Buttermilk Spice Cake
- 2/3 cup all-purpose flour
- 1/3 cup 1-minute oatmeal
- 1/4 cup cornstarch
- 1/2 teaspoon (scant) baking powder
- 1/4 teaspoon baking soda
- 1/4 teaspoon ground allspice
- 1/4 teaspoon ground ginger
- 1/8 teaspoon ground nutmeg
- pinch of ground pepper
- 1 3-inch long piece of vanilla bean, or 1/2 teaspoon vanilla paste, or 1/2 – 1 teaspoon (depending on your tastes) vanilla extract
- 1/2 cup unsalted butter, room temperature
- 1/2 cup sugar, turbinado or demerara preferred, although you can use white sugar too
- 2 large eggs
- 1/4 teaspoon finely grated lime zest or lime peel
- 3/4 cup buttermilk
Grease and flour a nine-inch pan. This isn’t a very large recipe, so I used a 9-inch pie plate.
In one bowl, mix flour, oatmeal, baking soda, baking powder, black pepper, ginger, nutmeg, and allspice. Mix thoroughly.
In another bowl, beat butter until it is pale and fluffy. Beat in sugar a little at a time, then beat in eggs. Mix in lime zest last.

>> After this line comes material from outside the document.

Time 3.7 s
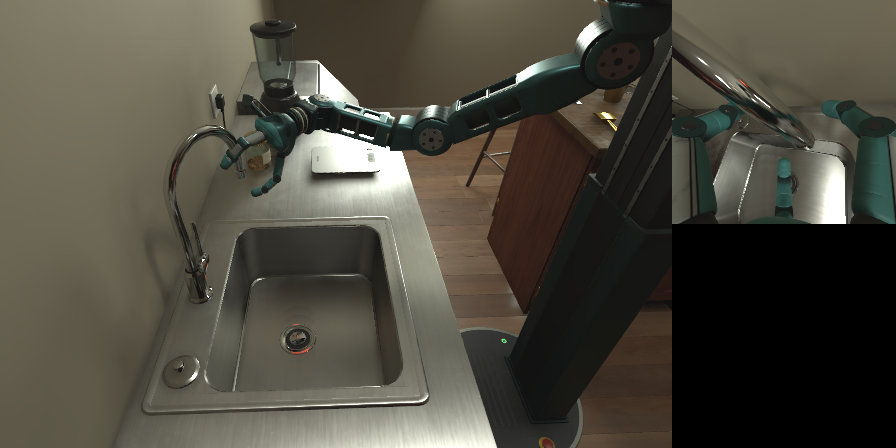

Add flour mixture and buttermilk alternately to butter and sugar mixture, in four batches for the flour and three batches for the buttermilk. Mix thoroughly after each addition.
Pour batter in cake pan. Bake at 350 F for 30 minutes or until a toothpick inserted in the center comes out clean.
And last is a new website by the American Dietician Association — www.eatright.org. It has information on nutritional aspects of various popular diets, how nutrition interacts with (and sometimes can cause or exacerbate disease) and all types of other interesting stuff.
(And if you are cooking a lot, nutrition is something to consider. You don’t have to go overboard and get a Ph.D. in it, but it helps to pick up little bits here and there and incorporate it into your cooking. Diet and nutrition concerns are some of the reasons why I try to add as little salt to recipes as possible, and also why I substitute 1-minute oatmeal in for 1/3 of the flour in most baking recipes I try.)